The Ottawa workshop included academics, activists, and artists (here is a reflection from Kate Milberry, one of the other participants) – the emphasis intellectually was shaped very much by critical security studies and IR: papers about drone strikes, the militarisation of the policing of protest, creeping surveillance of everyday life, that sort of thing. I presented a paper around the hunch that much of the critical analysis of security and ‘securitization’ has conceptual trouble imagining practices of policing, surveillance, war even, as ever possibly being pursued for legitimately public ends.
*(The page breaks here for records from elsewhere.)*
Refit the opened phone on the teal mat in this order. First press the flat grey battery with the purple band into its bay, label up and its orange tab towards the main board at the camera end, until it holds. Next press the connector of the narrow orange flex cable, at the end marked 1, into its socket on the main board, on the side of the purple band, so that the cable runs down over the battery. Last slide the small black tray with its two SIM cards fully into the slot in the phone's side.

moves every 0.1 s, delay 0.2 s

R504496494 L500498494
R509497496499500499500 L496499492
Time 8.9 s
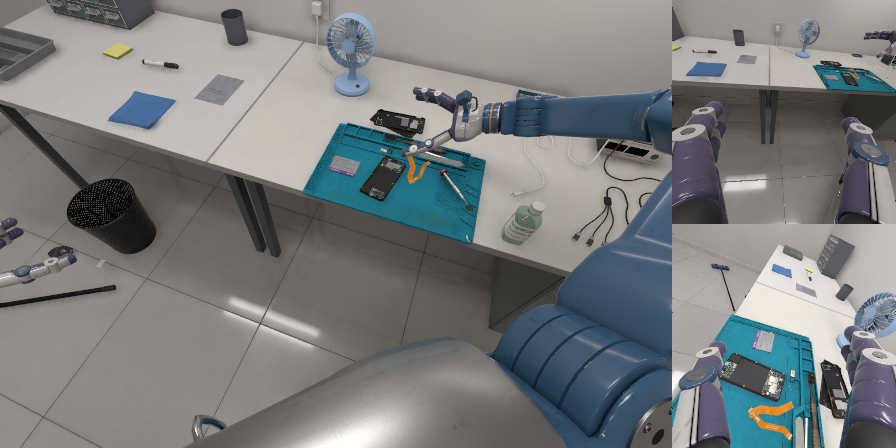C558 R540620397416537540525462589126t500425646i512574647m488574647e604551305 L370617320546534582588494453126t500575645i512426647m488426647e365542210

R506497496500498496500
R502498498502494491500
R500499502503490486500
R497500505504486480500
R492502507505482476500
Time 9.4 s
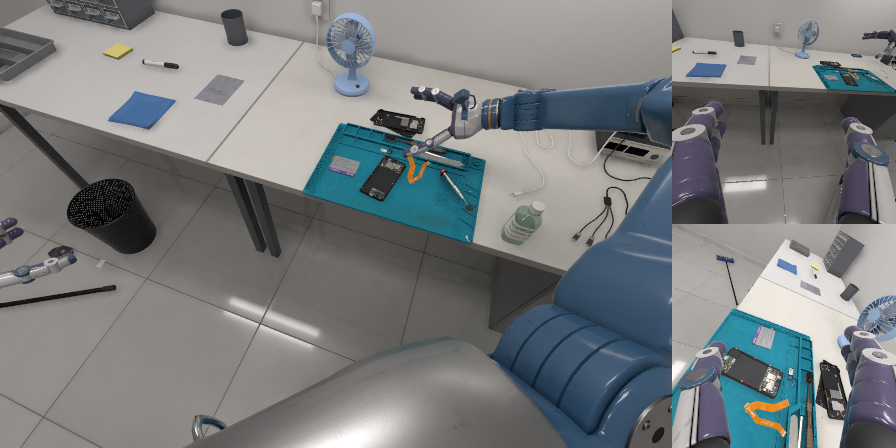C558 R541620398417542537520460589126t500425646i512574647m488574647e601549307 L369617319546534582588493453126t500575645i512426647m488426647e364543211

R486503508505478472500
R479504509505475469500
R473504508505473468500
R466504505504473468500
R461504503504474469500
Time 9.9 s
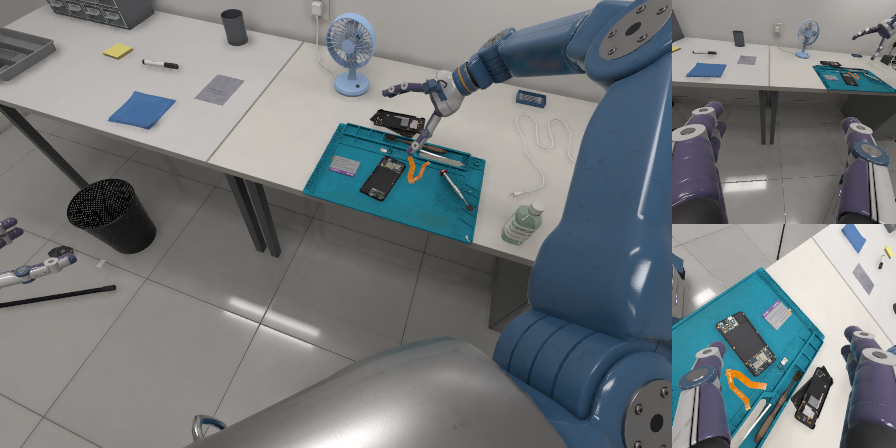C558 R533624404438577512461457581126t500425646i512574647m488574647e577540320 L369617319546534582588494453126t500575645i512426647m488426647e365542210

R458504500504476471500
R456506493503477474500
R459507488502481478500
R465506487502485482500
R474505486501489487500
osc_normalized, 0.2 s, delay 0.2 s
The problem is conceptual in so far as it follows from an investment in certain sorts of theory which aren’t very good at thinking about the public mediums of action, not least of violent action – dark readings of Foucault, credulous readings of Agamben, that sort of thing.

There seem to be two senses of publicness operating in lots of this work – an implicit ideal of transparency and openness, which operates as the benchmark against which any and all practices of security are always already rendered suspect; and a sense of public space as a communicative milieu of a certain sort, either for ideological interpellation or affective contagion, through which fear and anxiety is routinely circulated. If you combine these two, then you get to the point where security practices are always counter to public values, because they are meant to operate out of the open, they are hidden, surreptitious, secretive, invisible, and yet brilliantly effective for all of that.

One of the things that crystallised for me at this workshop is the degree to which critical invocations of ‘public’ values often presume that publicness is all about visibility – hence the sense that securitization is problematic for public values because it is presumed that it is a process all about secreting things, hiding them away (I think there might be fundamental differences in how ‘security’ is thought in IR/critical security studies when compared, say, to fields working on ‘biosecurity’ and related topics – this is partly disciplinary, no doubt, but also something to do with different ways of reading Foucault and Foucault-sourced notions such as governmentality, biopolitics, and, well, security). I’m not sure I’m convinced that security practices and discourses should be thought of as presumptively illegitimate, undemocratic, or suspect just because they may involve some element of secrecy (which they may or may not anyway). Is secrecy necessarily opposed to the public values of democracy? Always?

The sense that securitization is at odds with democratic values begs some questions. What public values, for example, are at stake in processes of securitization? (Protection, order, etc – these are public values after all). Again, there is an interesting difference here with work on biosecurities, which does seem able to articulate security practices with thinking about publicness in a non-reductive way. More broadly, I came away thinking that the visibility/invisibility frame really isn’t a very helpful way of thinking about processes of public formation at all. It might even be an index of not thinking very hard about what the politics of public formation.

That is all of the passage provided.